Cette étude montre que la santé cardiovasculaire est susceptible de réduire les risques de développer un cancer du poumon et colorectal chez les hommes, et semble augmenter la survie du cancer ou des maladies cardiovasculaires chez les personnes diagnostiquées après l’âge de 65 ans. avec les 20% les moins en forme.

L’étude s’est concentrée sur la forme physique et a pris en compte les principaux facteurs de risque du cancer, tels que le tabagisme et la pression artérielle. Cependant, il a omis un facteur de risque important: l’alimentation. Ce que les gens mangent et boivent est connu pour affecter le risque de cancer.

Le groupe le plus apte peut aussi avoir été le plus en santé en termes de bien manger et de boire de l’alcool dans des limites sûres. Cela explique probablement certaines des réductions de risque observées dans cette étude. Quelle proportion? Nous ne savons pas.

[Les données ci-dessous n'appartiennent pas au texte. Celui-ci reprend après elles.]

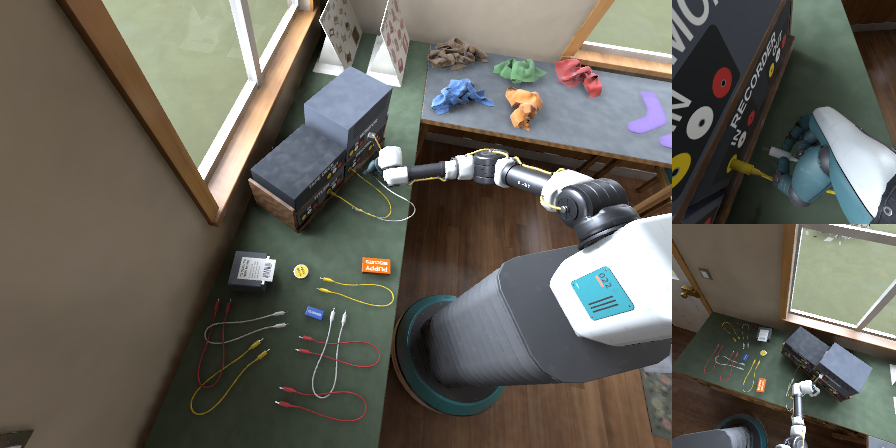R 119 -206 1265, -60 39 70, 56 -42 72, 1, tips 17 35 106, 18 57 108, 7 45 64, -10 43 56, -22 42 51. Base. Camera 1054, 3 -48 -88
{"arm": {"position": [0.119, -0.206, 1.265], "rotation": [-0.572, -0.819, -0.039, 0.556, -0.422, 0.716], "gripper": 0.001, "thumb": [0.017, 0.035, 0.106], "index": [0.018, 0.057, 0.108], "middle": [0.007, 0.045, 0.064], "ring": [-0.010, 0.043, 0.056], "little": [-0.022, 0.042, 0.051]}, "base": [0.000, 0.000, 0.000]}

Ceci, en effet, en fait une étude de la santé incorporant la forme physique et l’alimentation. La preuve que bien manger et être actif réduit le risque de cancer, de maladie cardiaque, d’accident vasculaire cérébral et de diabète est déjà bien établie. Des études ont également montré que l’activité physique régulière profite également à notre santé mentale.

En savoir plus sur la réduction de votre risque de cancer.

Bien que les hommes de plus de 65 ans qui ont reçu un diagnostic de cancer aient de meilleurs taux de survie, il y a d’autres facteurs non mesurés qui pourraient avoir contribué. On ne sait pas si les personnes plus en forme ont été diagnostiquées avec un cancer à un stade plus précoce, ce qui aurait augmenté leurs chances de survie.

Il y avait aussi une conclusion contre-intuitive à noter. Le groupe le plus en forme était plus susceptible d’être diagnostiqué avec un cancer de la prostate que le moins en forme. Ceci est important, car le risque de cancer de la prostate était beaucoup plus élevé que le cancer du poumon ou du côlon dans l’échantillon.

Les auteurs de l’étude pensaient que cela pourrait être dû au fait que les hommes plus aptes à subir plus de tests de dépistage du cancer aux États-Unis que les hommes inaptes, de sorte que le cancer est découvert et diagnostiqué plus souvent dans ce groupe.

Il se pourrait aussi que les hommes du groupe le plus apte vivent probablement plus longtemps et que le cancer de la prostate soit une maladie liée à l’âge.

Mais nous ne le savons pas à coup sûr, et il pourrait y avoir d’autres explications qui méritent d’être étudiées.

Savez-vous si vous avez eu un cancer de la prostate? En savoir plus sur les symptômes du cancer de la prostate.